A senior IC running 4–8 agent hours a day without hooks leaks 30–60 minutes daily on things hooks automate for free: re-running the formatter, fixing import order, catching rm -rf typos before they hit disk, hand-opening the PR after every feature. The “5+ orchestrated” bar isn’t hook-count vanity — it’s the threshold where your harness starts removing whole categories of babysitting from your day.

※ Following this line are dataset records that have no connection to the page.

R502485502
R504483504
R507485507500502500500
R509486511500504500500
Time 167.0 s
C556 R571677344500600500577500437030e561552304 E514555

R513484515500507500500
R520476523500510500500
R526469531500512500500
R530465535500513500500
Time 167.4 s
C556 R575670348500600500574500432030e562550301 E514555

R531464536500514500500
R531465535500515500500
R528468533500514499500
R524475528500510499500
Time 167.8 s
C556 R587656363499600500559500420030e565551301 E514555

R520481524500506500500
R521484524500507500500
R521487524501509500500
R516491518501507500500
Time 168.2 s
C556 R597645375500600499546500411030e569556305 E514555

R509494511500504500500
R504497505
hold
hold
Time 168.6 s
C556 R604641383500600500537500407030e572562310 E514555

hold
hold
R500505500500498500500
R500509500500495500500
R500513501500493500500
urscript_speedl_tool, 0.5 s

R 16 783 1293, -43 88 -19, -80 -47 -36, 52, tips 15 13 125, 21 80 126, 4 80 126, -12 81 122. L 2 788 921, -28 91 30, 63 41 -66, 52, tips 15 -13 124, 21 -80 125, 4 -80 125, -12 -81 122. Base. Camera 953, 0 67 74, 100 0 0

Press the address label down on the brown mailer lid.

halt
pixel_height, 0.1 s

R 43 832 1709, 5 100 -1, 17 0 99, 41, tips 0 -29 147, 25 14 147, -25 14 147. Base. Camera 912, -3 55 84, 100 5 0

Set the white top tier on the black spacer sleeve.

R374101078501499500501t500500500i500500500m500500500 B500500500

You get full marks on Q13 only when all four of these are true:

  • At least 5 hooks active across the agent lifecycle. Not 5 commands chained in one hook — 5 distinct entries firing on different events (SessionStart, UserPromptSubmit, PreToolUse, PostToolUse, Stop, or Cursor equivalents). A real spread, not a single overloaded PostToolUse.
  • At least one hook is orchestrated — it sets state the next hook reads. Classic example: a PostToolUse hook records “feature complete” markers; a Stop hook reads them and, if conditions match, pushes a branch and opens a PR. This is the leap from “hook” to “hook stack.”
  • At least one bot/review-loop hook. Either auto-PR-on-stop, fix-on-review (Stop hook polls the open PR for new CodeRabbit/Copilot/human comments and wakes the agent to address them), or a PostToolUse that re-runs the failing tests and pings you on Slack. Hooks that turn the agent into a worker that keeps working when you walk away.
  • At least one hook touches MCP. Cursor’s beforeMCPExecution is the obvious case (audit/gate every MCP call), but the same shape works in Claude Code — a PreToolUse matcher on mcp__* that logs to Honeycomb/Langfuse, requires approval for high-risk MCP servers (Stripe, GitHub-write, AWS), or rewrites tool inputs before they reach the server.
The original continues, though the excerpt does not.